Series 80

FILMS: Relic – Critique (LFF 2020)

Natalie Erika James ‘ Relique est aussi énervant et atmosphérique que possible et c’est malheureusement l’une des rares choses qu’il fait bien car cela s’avère finalement être une déception. En ce qui concerne la programmation du Festival du film de Londres cette année (son premier présenté numériquement à la maison), il me semblait étrange de regarder un film d’horreur à 9h30 du matin, mais je n’avais pas besoin de m’inquiéter – il s’est mis en quatre pour ne pas vous faire peur dans son approche qui semble malheureusement trop familière et prévisible surtout pour ceux qui sont déjà familiers avec les films d’horreur d’art et d’essai comme Hereditary, c’est une descente contrôlée dans la folie et la folie dans son acte final qui offre peu de surprise car vous savez exactement où il est aller et comment il va y arriver. le Héréditaire les comparaisons peuvent être évidentes, mais elles sont exactes, une famille dans un labyrinthe d’un ménage de banlieue se retrouve déchirée alors que sa grand-mère s’efforce d’oublier qui elle est en tant que personne. Le film n’est pas du tout subtil en ce qui concerne ses allégories et n’essaie même pas de le cacher, conduisant à une expérience plutôt terne.

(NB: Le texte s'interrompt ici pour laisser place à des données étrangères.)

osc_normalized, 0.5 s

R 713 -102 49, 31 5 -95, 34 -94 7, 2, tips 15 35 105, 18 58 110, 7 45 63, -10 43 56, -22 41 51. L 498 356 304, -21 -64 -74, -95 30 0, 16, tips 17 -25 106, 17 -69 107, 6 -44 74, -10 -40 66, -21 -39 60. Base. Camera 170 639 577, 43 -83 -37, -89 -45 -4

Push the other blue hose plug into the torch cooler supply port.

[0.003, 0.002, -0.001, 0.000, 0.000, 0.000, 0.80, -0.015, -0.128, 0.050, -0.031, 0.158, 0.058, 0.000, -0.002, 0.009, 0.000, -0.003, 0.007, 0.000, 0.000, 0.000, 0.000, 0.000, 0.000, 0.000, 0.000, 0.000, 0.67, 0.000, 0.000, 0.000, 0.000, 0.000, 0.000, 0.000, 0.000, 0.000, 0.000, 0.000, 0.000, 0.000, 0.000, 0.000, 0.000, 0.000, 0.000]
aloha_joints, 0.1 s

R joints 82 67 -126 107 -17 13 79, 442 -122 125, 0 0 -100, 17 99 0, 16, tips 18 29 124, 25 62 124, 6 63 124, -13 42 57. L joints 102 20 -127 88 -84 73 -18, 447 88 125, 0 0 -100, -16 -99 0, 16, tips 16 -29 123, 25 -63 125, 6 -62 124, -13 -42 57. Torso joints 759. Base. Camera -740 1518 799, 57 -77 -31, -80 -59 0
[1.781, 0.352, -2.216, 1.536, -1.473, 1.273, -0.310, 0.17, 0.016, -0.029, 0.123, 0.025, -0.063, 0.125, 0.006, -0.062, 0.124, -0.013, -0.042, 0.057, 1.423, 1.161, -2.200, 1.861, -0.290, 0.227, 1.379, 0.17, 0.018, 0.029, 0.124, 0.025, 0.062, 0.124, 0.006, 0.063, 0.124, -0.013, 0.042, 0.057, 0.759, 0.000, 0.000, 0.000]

Je n’étais pas tout à fait convaincu par toutes les décisions de casting en cours dans le film qui me semblaient un peu bizarres et déplacées avec son style slowburn sous-éclairé ne lui faisant aucune faveur. Son casting central de base est hit and miss, Robyn Nevin est décevante en tant que grand-mère centrale Edna, mais au moins sa fille et sa petite-fille, jouées par Emily Mortimer et Bella Heathcote, sont convaincantes car les deux sont obligés de jouer les reines du cri moderne de différentes générations. Relique ne prend aucune nouvelle direction – il existe une séquence d’invasion de domicile standard qui ressemble à un hommage à Le massacre à la tronçonneuse du Texas mais est finalement aussi à moitié cuit qu’ils viennent et le film aurait été beaucoup mieux s’il avait abandonné ses éléments d’horreur complètement au profit d’être un drame – ce qui n’est pas bon signe quand Relique est commercialisé comme une horreur, c’est à son meilleur lorsqu’il s’agit de la dynamique mère-fille, mais encore une fois, je pense que c’est aussi quelque chose qui a été mieux accompli ailleurs dans le genre.

Les tropes de films de la maison hantée sont là dès le départ. Le film n’essaie même pas de les cacher même s’il se présente comme un film d’art et essai. Jamais 89 minutes ne se sont senties aussi longues en le regardant, le court temps d’exécution ne reprend pas avant la fin du film, mais au moment où le dernier acte claustrophobe arrive, il est trop peu trop tard, même si le dernier plan est resté dans mon esprit pendant pendant un certain temps, cela n’ajoute pas du tout à l’expérience et comme le reste du film, ce n’est pas vraiment nouveau. La palette de couleurs est pâle et Relique utilise des pièces vides pour créer du suspense, souvent aussi inefficace que tout ce qu’il entend accomplir.

Cependant, en tant que premier long métrage, c’est quelque chose qui, indépendamment de son approche à combustion lente et de sa nature relativement ennuyeuse, Relique a l’impression que cela tente au moins de viser l’ambition et il est difficile de ne pas voir James s’améliorer en tant que directeur au fur et à mesure qu’elle deviendra plus confiante et prenant des risques à l’avenir. Mais malheureusement Relique, si quoi que ce soit, l’a joué trop sûr et trop stéréotypé – ce qui en fait le film le plus décevant du Festival du film de Londres dans la mesure où Emily Mortimer et Bella Heathcote ne peuvent pas faire grand-chose.